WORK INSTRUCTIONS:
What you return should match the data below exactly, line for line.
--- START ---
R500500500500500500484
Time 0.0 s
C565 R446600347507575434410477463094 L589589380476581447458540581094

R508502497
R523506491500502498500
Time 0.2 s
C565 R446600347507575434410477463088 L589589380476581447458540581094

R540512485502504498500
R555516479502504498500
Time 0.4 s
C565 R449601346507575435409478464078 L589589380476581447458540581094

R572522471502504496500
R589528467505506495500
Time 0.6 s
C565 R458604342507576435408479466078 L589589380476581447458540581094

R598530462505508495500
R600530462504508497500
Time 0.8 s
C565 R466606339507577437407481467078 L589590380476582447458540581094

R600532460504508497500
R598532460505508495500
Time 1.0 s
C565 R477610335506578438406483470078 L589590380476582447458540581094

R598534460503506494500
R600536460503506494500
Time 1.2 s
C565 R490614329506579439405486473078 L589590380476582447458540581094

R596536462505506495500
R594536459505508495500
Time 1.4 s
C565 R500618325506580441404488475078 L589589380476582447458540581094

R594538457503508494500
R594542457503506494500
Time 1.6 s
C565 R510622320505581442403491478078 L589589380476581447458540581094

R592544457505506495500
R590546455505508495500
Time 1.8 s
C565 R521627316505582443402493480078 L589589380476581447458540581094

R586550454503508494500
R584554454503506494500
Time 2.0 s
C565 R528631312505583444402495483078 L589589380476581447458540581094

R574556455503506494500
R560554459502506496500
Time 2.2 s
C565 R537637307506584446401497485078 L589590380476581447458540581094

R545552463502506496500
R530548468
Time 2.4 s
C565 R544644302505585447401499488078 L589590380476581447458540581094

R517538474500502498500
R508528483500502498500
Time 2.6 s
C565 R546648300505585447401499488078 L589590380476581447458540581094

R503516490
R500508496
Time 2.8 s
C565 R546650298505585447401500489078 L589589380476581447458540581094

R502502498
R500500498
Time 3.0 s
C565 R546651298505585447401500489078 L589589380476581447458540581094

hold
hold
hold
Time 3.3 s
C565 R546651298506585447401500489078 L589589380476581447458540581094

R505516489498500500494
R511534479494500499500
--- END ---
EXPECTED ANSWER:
R500500500500500500484
Time 0.0 s
C565 R446600347507575434410477463094 L589589380476581447458540581094

R508502497
R523506491500502498500
Time 0.2 s
C565 R446600347507575434410477463088 L589589380476581447458540581094

R540512485502504498500
R555516479502504498500
Time 0.4 s
C565 R449601346507575435409478464078 L589589380476581447458540581094

R572522471502504496500
R589528467505506495500
Time 0.6 s
C565 R458604342507576435408479466078 L589589380476581447458540581094

R598530462505508495500
R600530462504508497500
Time 0.8 s
C565 R466606339507577437407481467078 L589590380476582447458540581094

R600532460504508497500
R598532460505508495500
Time 1.0 s
C565 R477610335506578438406483470078 L589590380476582447458540581094

R598534460503506494500
R600536460503506494500
Time 1.2 s
C565 R490614329506579439405486473078 L589590380476582447458540581094

R596536462505506495500
R594536459505508495500
Time 1.4 s
C565 R500618325506580441404488475078 L589589380476582447458540581094

R594538457503508494500
R594542457503506494500
Time 1.6 s
C565 R510622320505581442403491478078 L589589380476581447458540581094

R592544457505506495500
R590546455505508495500
Time 1.8 s
C565 R521627316505582443402493480078 L589589380476581447458540581094

R586550454503508494500
R584554454503506494500
Time 2.0 s
C565 R528631312505583444402495483078 L589589380476581447458540581094

R574556455503506494500
R560554459502506496500
Time 2.2 s
C565 R537637307506584446401497485078 L589590380476581447458540581094

R545552463502506496500
R530548468
Time 2.4 s
C565 R544644302505585447401499488078 L589590380476581447458540581094

R517538474500502498500
R508528483500502498500
Time 2.6 s
C565 R546648300505585447401499488078 L589590380476581447458540581094

R503516490
R500508496
Time 2.8 s
C565 R546650298505585447401500489078 L589589380476581447458540581094

R502502498
R500500498
Time 3.0 s
C565 R546651298505585447401500489078 L589589380476581447458540581094

hold
hold
hold
Time 3.3 s
C565 R546651298506585447401500489078 L589589380476581447458540581094

R505516489498500500494
R511534479494500499500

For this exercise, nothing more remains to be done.